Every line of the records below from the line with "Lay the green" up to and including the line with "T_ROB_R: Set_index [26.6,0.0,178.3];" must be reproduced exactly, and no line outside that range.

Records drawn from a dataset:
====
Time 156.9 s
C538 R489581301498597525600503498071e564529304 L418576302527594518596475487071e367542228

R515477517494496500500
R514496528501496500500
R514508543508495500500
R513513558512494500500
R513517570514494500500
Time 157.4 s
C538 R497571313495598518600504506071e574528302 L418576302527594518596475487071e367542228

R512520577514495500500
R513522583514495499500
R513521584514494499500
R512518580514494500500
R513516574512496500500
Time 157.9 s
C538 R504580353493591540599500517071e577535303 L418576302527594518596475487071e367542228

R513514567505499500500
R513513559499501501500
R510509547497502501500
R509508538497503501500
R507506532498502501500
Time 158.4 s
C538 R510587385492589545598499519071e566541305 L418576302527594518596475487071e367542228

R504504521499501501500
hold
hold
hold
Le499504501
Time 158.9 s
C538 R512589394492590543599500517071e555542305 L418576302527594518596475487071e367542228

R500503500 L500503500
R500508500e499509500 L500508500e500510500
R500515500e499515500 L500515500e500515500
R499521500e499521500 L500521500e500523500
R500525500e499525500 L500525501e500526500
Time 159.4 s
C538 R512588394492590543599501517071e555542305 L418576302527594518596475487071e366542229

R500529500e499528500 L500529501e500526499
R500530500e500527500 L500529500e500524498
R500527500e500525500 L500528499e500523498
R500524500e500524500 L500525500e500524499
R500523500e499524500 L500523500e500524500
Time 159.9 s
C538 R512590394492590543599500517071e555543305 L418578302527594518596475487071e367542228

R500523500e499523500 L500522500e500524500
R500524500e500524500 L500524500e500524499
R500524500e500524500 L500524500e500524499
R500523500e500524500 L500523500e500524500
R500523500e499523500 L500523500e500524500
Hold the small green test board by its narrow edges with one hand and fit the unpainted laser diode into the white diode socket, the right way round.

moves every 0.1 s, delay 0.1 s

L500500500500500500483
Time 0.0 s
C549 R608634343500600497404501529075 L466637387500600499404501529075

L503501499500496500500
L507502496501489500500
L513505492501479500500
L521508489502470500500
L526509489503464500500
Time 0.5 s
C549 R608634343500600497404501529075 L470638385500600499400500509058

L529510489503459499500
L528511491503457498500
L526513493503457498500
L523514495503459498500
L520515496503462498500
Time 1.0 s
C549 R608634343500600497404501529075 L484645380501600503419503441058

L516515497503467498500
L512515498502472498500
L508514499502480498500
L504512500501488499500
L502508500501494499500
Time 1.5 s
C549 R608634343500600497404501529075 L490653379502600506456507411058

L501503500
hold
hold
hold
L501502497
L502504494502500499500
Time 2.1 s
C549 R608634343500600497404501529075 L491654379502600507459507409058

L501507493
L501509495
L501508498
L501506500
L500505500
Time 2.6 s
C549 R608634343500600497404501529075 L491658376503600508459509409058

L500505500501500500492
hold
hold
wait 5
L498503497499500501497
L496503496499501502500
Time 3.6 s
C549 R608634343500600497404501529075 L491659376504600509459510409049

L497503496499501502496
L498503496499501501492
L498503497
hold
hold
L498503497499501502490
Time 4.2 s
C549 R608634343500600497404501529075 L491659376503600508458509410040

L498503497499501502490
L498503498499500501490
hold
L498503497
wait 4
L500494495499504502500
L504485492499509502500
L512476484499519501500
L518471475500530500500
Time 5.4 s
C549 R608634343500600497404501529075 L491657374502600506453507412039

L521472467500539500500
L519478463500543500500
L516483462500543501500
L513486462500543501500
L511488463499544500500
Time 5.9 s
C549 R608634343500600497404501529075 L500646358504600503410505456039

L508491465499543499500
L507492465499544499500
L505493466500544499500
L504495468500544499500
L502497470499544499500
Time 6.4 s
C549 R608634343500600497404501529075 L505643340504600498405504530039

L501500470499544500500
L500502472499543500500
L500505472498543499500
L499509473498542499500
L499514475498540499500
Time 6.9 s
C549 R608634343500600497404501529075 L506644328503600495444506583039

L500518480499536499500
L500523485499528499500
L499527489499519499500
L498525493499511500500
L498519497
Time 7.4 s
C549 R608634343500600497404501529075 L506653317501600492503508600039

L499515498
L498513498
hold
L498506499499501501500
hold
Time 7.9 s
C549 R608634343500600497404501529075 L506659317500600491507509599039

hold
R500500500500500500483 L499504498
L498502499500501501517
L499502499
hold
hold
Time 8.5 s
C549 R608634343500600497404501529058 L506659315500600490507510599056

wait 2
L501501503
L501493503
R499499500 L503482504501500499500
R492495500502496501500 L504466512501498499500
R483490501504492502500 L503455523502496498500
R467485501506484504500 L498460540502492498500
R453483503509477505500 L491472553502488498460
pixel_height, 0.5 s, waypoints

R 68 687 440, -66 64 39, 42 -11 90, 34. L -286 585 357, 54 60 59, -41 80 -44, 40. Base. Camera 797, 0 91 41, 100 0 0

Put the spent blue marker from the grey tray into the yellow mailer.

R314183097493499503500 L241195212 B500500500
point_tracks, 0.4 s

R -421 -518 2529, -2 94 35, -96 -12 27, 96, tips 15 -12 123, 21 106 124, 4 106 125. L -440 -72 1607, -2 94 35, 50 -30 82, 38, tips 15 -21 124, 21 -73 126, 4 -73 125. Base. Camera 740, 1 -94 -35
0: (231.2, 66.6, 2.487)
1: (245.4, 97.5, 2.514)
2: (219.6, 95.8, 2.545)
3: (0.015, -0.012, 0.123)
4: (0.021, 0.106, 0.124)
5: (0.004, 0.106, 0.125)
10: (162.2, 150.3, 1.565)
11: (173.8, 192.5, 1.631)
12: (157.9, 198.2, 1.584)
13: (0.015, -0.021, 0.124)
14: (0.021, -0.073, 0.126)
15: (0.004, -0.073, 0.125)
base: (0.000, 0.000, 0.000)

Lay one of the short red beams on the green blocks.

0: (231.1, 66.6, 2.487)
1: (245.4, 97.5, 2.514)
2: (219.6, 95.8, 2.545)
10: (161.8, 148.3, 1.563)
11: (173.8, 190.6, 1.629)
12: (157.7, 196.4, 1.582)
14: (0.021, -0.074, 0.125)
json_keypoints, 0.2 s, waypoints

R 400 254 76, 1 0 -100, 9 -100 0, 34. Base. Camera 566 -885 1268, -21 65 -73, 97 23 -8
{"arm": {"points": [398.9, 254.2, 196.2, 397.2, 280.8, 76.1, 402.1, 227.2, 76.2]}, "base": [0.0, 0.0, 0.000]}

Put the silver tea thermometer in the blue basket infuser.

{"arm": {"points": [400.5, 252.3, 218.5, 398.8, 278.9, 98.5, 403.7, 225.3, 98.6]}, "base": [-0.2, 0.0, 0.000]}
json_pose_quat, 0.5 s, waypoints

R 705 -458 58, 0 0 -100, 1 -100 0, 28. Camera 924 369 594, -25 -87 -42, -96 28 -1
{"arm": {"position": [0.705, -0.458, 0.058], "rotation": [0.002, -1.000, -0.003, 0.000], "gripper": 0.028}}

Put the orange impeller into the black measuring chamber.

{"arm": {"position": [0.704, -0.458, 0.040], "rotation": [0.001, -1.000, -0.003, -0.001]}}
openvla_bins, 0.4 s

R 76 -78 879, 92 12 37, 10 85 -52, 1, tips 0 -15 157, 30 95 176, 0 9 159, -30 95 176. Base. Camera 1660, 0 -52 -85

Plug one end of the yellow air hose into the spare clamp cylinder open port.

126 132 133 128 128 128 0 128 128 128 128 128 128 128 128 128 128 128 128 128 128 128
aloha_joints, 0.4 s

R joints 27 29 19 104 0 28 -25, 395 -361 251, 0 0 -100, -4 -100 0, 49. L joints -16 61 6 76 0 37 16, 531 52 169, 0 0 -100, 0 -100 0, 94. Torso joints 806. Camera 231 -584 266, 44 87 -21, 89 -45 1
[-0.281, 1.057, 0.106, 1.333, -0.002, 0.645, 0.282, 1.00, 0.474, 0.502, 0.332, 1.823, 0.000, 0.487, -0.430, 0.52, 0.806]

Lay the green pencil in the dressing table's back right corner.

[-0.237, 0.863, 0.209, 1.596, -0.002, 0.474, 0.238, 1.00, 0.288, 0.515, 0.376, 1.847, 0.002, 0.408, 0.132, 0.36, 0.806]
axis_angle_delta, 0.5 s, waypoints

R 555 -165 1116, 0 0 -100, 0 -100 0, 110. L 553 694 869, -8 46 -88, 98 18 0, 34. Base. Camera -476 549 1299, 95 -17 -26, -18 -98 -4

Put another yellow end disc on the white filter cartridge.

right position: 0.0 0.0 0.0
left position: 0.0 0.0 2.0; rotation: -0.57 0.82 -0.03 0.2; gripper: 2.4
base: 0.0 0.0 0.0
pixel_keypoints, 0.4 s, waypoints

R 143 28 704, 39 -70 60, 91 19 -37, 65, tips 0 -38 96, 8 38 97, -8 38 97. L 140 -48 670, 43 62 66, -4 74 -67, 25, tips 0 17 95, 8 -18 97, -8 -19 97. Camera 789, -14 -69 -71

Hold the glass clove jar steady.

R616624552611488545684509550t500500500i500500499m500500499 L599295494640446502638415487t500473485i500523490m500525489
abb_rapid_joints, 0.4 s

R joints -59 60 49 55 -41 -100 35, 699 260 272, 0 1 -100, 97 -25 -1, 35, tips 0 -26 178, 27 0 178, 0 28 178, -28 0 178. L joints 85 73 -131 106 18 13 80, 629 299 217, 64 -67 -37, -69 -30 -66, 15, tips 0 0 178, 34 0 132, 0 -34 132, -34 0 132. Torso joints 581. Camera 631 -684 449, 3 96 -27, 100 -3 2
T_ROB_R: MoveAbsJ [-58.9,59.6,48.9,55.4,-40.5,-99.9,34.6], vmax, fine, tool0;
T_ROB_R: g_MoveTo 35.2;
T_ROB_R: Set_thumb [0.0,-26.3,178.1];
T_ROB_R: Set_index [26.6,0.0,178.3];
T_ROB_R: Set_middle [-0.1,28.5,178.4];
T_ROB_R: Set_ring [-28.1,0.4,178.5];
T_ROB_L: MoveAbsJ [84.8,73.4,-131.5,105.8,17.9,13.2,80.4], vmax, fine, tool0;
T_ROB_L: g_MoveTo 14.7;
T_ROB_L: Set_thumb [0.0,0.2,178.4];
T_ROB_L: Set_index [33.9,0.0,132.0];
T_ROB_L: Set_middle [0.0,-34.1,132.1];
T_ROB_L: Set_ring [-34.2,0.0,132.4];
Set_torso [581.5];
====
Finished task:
Lay the green pencil in the dressing table's back right corner.

[-0.237, 0.863, 0.209, 1.596, -0.002, 0.474, 0.238, 1.00, 0.288, 0.515, 0.376, 1.847, 0.002, 0.408, 0.132, 0.36, 0.806]
axis_angle_delta, 0.5 s, waypoints

R 555 -165 1116, 0 0 -100, 0 -100 0, 110. L 553 694 869, -8 46 -88, 98 18 0, 34. Base. Camera -476 549 1299, 95 -17 -26, -18 -98 -4

Put another yellow end disc on the white filter cartridge.

right position: 0.0 0.0 0.0
left position: 0.0 0.0 2.0; rotation: -0.57 0.82 -0.03 0.2; gripper: 2.4
base: 0.0 0.0 0.0
pixel_keypoints, 0.4 s, waypoints

R 143 28 704, 39 -70 60, 91 19 -37, 65, tips 0 -38 96, 8 38 97, -8 38 97. L 140 -48 670, 43 62 66, -4 74 -67, 25, tips 0 17 95, 8 -18 97, -8 -19 97. Camera 789, -14 -69 -71

Hold the glass clove jar steady.

R616624552611488545684509550t500500500i500500499m500500499 L599295494640446502638415487t500473485i500523490m500525489
abb_rapid_joints, 0.4 s

R joints -59 60 49 55 -41 -100 35, 699 260 272, 0 1 -100, 97 -25 -1, 35, tips 0 -26 178, 27 0 178, 0 28 178, -28 0 178. L joints 85 73 -131 106 18 13 80, 629 299 217, 64 -67 -37, -69 -30 -66, 15, tips 0 0 178, 34 0 132, 0 -34 132, -34 0 132. Torso joints 581. Camera 631 -684 449, 3 96 -27, 100 -3 2
T_ROB_R: MoveAbsJ [-58.9,59.6,48.9,55.4,-40.5,-99.9,34.6], vmax, fine, tool0;
T_ROB_R: g_MoveTo 35.2;
T_ROB_R: Set_thumb [0.0,-26.3,178.1];
T_ROB_R: Set_index [26.6,0.0,178.3];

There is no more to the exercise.